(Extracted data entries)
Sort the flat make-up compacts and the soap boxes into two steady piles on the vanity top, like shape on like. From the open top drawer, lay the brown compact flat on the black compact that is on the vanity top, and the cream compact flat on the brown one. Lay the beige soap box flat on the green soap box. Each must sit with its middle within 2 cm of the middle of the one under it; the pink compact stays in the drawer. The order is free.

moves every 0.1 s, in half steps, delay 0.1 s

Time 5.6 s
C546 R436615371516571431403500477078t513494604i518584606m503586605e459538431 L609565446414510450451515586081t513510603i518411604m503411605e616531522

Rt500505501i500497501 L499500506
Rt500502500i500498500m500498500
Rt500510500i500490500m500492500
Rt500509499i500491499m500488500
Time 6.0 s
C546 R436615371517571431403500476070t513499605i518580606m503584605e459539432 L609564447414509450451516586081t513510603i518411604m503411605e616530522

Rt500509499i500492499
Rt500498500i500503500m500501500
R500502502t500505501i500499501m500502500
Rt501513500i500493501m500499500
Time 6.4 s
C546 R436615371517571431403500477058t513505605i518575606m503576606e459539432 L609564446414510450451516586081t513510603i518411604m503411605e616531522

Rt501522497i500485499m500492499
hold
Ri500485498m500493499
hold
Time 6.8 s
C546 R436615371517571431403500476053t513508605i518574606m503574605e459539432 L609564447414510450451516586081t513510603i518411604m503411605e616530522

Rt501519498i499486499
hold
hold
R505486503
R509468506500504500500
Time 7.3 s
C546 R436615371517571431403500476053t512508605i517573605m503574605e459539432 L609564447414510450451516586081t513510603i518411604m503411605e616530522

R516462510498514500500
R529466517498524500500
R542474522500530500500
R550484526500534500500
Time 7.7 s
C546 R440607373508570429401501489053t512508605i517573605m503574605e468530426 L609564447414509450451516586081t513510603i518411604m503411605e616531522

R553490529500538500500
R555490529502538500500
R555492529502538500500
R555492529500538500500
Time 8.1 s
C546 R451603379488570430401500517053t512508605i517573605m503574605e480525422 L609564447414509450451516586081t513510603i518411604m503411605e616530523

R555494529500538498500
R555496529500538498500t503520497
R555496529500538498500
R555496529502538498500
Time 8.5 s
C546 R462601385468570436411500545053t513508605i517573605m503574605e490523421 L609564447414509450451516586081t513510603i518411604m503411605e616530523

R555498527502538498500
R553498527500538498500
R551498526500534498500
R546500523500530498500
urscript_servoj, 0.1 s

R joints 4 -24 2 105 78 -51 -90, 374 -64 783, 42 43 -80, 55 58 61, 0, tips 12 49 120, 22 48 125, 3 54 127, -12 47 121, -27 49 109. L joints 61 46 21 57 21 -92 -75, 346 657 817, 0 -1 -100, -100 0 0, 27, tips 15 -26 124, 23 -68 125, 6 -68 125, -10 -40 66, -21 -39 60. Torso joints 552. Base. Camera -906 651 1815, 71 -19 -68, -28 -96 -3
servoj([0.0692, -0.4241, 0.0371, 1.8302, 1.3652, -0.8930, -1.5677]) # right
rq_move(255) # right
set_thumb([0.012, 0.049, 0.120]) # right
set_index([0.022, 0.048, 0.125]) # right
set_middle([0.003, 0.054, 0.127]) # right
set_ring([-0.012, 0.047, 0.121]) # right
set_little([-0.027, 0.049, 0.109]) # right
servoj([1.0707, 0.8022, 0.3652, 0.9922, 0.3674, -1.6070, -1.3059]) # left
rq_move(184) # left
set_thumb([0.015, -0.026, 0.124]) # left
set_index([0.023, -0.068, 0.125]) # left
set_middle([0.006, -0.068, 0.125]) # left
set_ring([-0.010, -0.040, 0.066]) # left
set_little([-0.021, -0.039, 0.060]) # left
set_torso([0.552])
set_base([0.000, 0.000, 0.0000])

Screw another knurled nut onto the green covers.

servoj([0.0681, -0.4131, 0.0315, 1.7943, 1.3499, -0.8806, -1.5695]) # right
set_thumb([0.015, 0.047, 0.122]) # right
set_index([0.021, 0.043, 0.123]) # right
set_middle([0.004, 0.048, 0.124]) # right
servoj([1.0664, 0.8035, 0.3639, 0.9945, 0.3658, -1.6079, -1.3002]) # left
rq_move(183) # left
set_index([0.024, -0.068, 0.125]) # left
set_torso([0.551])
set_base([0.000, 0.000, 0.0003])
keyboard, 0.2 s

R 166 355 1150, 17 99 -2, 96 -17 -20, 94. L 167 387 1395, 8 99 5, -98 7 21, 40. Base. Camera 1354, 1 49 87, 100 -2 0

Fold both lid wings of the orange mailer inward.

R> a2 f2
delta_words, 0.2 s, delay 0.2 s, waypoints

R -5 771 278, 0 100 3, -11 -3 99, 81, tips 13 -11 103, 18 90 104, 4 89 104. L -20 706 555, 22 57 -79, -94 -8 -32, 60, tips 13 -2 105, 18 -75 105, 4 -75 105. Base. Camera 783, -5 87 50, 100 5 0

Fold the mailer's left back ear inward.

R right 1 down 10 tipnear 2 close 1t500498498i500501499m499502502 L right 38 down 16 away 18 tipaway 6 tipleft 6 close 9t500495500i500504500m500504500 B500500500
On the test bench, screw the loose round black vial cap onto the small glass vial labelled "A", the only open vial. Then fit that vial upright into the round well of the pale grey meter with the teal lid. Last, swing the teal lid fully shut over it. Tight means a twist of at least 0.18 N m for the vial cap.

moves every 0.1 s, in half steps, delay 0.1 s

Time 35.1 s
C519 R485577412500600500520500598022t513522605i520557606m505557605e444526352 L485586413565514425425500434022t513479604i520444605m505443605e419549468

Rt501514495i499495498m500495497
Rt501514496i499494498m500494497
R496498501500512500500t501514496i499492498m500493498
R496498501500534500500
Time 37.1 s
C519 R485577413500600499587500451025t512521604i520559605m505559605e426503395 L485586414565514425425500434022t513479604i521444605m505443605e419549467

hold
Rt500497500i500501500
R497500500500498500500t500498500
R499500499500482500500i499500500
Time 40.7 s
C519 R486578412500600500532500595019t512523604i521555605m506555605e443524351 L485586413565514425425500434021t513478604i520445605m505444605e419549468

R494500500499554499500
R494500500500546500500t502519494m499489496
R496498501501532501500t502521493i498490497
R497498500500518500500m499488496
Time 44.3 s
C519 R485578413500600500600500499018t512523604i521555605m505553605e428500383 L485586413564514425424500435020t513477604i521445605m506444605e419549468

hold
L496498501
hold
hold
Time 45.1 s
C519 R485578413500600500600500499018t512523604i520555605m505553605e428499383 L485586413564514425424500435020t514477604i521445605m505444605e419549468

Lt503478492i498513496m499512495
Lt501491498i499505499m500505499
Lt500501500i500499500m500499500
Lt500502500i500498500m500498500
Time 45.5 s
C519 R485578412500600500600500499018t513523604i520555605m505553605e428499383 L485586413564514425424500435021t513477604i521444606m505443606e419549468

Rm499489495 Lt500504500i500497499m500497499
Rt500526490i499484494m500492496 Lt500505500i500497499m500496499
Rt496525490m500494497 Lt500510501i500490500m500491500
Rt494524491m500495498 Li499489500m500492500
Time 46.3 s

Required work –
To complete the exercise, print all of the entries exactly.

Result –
Sort the flat make-up compacts and the soap boxes into two steady piles on the vanity top, like shape on like. From the open top drawer, lay the brown compact flat on the black compact that is on the vanity top, and the cream compact flat on the brown one. Lay the beige soap box flat on the green soap box. Each must sit with its middle within 2 cm of the middle of the one under it; the pink compact stays in the drawer. The order is free.

moves every 0.1 s, in half steps, delay 0.1 s

Time 5.6 s
C546 R436615371516571431403500477078t513494604i518584606m503586605e459538431 L609565446414510450451515586081t513510603i518411604m503411605e616531522

Rt500505501i500497501 L499500506
Rt500502500i500498500m500498500
Rt500510500i500490500m500492500
Rt500509499i500491499m500488500
Time 6.0 s
C546 R436615371517571431403500476070t513499605i518580606m503584605e459539432 L609564447414509450451516586081t513510603i518411604m503411605e616530522

Rt500509499i500492499
Rt500498500i500503500m500501500
R500502502t500505501i500499501m500502500
Rt501513500i500493501m500499500
Time 6.4 s
C546 R436615371517571431403500477058t513505605i518575606m503576606e459539432 L609564446414510450451516586081t513510603i518411604m503411605e616531522

Rt501522497i500485499m500492499
hold
Ri500485498m500493499
hold
Time 6.8 s
C546 R436615371517571431403500476053t513508605i518574606m503574605e459539432 L609564447414510450451516586081t513510603i518411604m503411605e616530522

Rt501519498i499486499
hold
hold
R505486503
R509468506500504500500
Time 7.3 s
C546 R436615371517571431403500476053t512508605i517573605m503574605e459539432 L609564447414510450451516586081t513510603i518411604m503411605e616530522

R516462510498514500500
R529466517498524500500
R542474522500530500500
R550484526500534500500
Time 7.7 s
C546 R440607373508570429401501489053t512508605i517573605m503574605e468530426 L609564447414509450451516586081t513510603i518411604m503411605e616531522

R553490529500538500500
R555490529502538500500
R555492529502538500500
R555492529500538500500
Time 8.1 s
C546 R451603379488570430401500517053t512508605i517573605m503574605e480525422 L609564447414509450451516586081t513510603i518411604m503411605e616530523

R555494529500538498500
R555496529500538498500t503520497
R555496529500538498500
R555496529502538498500
Time 8.5 s
C546 R462601385468570436411500545053t513508605i517573605m503574605e490523421 L609564447414509450451516586081t513510603i518411604m503411605e616530523

R555498527502538498500
R553498527500538498500
R551498526500534498500
R546500523500530498500
urscript_servoj, 0.1 s

R joints 4 -24 2 105 78 -51 -90, 374 -64 783, 42 43 -80, 55 58 61, 0, tips 12 49 120, 22 48 125, 3 54 127, -12 47 121, -27 49 109. L joints 61 46 21 57 21 -92 -75, 346 657 817, 0 -1 -100, -100 0 0, 27, tips 15 -26 124, 23 -68 125, 6 -68 125, -10 -40 66, -21 -39 60. Torso joints 552. Base. Camera -906 651 1815, 71 -19 -68, -28 -96 -3
servoj([0.0692, -0.4241, 0.0371, 1.8302, 1.3652, -0.8930, -1.5677]) # right
rq_move(255) # right
set_thumb([0.012, 0.049, 0.120]) # right
set_index([0.022, 0.048, 0.125]) # right
set_middle([0.003, 0.054, 0.127]) # right
set_ring([-0.012, 0.047, 0.121]) # right
set_little([-0.027, 0.049, 0.109]) # right
servoj([1.0707, 0.8022, 0.3652, 0.9922, 0.3674, -1.6070, -1.3059]) # left
rq_move(184) # left
set_thumb([0.015, -0.026, 0.124]) # left
set_index([0.023, -0.068, 0.125]) # left
set_middle([0.006, -0.068, 0.125]) # left
set_ring([-0.010, -0.040, 0.066]) # left
set_little([-0.021, -0.039, 0.060]) # left
set_torso([0.552])
set_base([0.000, 0.000, 0.0000])

Screw another knurled nut onto the green covers.

servoj([0.0681, -0.4131, 0.0315, 1.7943, 1.3499, -0.8806, -1.5695]) # right
set_thumb([0.015, 0.047, 0.122]) # right
set_index([0.021, 0.043, 0.123]) # right
set_middle([0.004, 0.048, 0.124]) # right
servoj([1.0664, 0.8035, 0.3639, 0.9945, 0.3658, -1.6079, -1.3002]) # left
rq_move(183) # left
set_index([0.024, -0.068, 0.125]) # left
set_torso([0.551])
set_base([0.000, 0.000, 0.0003])
keyboard, 0.2 s

R 166 355 1150, 17 99 -2, 96 -17 -20, 94. L 167 387 1395, 8 99 5, -98 7 21, 40. Base. Camera 1354, 1 49 87, 100 -2 0

Fold both lid wings of the orange mailer inward.

R> a2 f2
delta_words, 0.2 s, delay 0.2 s, waypoints

R -5 771 278, 0 100 3, -11 -3 99, 81, tips 13 -11 103, 18 90 104, 4 89 104. L -20 706 555, 22 57 -79, -94 -8 -32, 60, tips 13 -2 105, 18 -75 105, 4 -75 105. Base. Camera 783, -5 87 50, 100 5 0

Fold the mailer's left back ear inward.

R right 1 down 10 tipnear 2 close 1t500498498i500501499m499502502 L right 38 down 16 away 18 tipaway 6 tipleft 6 close 9t500495500i500504500m500504500 B500500500
On the test bench, screw the loose round black vial cap onto the small glass vial labelled "A", the only open vial. Then fit that vial upright into the round well of the pale grey meter with the teal lid. Last, swing the teal lid fully shut over it. Tight means a twist of at least 0.18 N m for the vial cap.

moves every 0.1 s, in half steps, delay 0.1 s

Time 35.1 s
C519 R485577412500600500520500598022t513522605i520557606m505557605e444526352 L485586413565514425425500434022t513479604i520444605m505443605e419549468

Rt501514495i499495498m500495497
Rt501514496i499494498m500494497
R496498501500512500500t501514496i499492498m500493498
R496498501500534500500
Time 37.1 s
C519 R485577413500600499587500451025t512521604i520559605m505559605e426503395 L485586414565514425425500434022t513479604i521444605m505443605e419549467

hold
Rt500497500i500501500
R497500500500498500500t500498500
R499500499500482500500i499500500
Time 40.7 s
C519 R486578412500600500532500595019t512523604i521555605m506555605e443524351 L485586413565514425425500434021t513478604i520445605m505444605e419549468

R494500500499554499500
R494500500500546500500t502519494m499489496
R496498501501532501500t502521493i498490497
R497498500500518500500m499488496
Time 44.3 s
C519 R485578413500600500600500499018t512523604i521555605m505553605e428500383 L485586413564514425424500435020t513477604i521445605m506444605e419549468

hold
L496498501
hold
hold
Time 45.1 s
C519 R485578413500600500600500499018t512523604i520555605m505553605e428499383 L485586413564514425424500435020t514477604i521445605m505444605e419549468

Lt503478492i498513496m499512495
Lt501491498i499505499m500505499
Lt500501500i500499500m500499500
Lt500502500i500498500m500498500
Time 45.5 s
C519 R485578412500600500600500499018t513523604i520555605m505553605e428499383 L485586413564514425424500435021t513477604i521444606m505443606e419549468

Rm499489495 Lt500504500i500497499m500497499
Rt500526490i499484494m500492496 Lt500505500i500497499m500496499
Rt496525490m500494497 Lt500510501i500490500m500491500
Rt494524491m500495498 Li499489500m500492500
Time 46.3 s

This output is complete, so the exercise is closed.